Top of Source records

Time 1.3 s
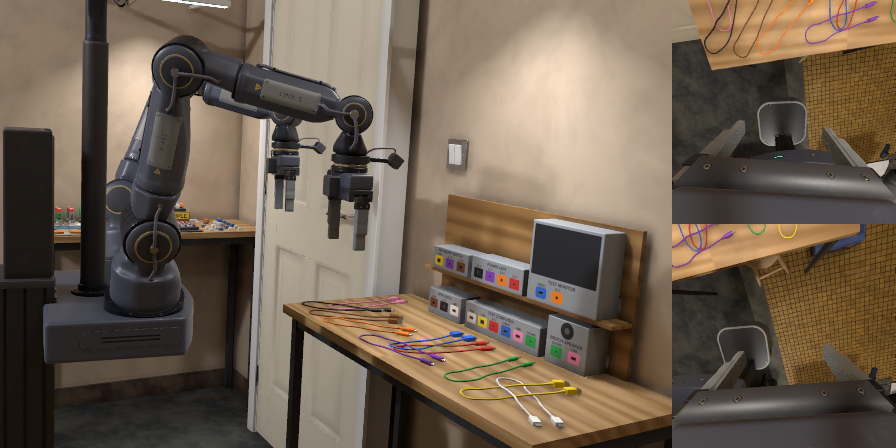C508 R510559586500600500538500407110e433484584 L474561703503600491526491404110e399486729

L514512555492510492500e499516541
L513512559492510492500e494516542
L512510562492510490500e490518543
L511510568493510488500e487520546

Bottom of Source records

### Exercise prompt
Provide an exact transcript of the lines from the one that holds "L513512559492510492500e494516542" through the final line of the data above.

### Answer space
L513512559492510492500e494516542
L512510562492510490500e490518543
L511510568493510488500e487520546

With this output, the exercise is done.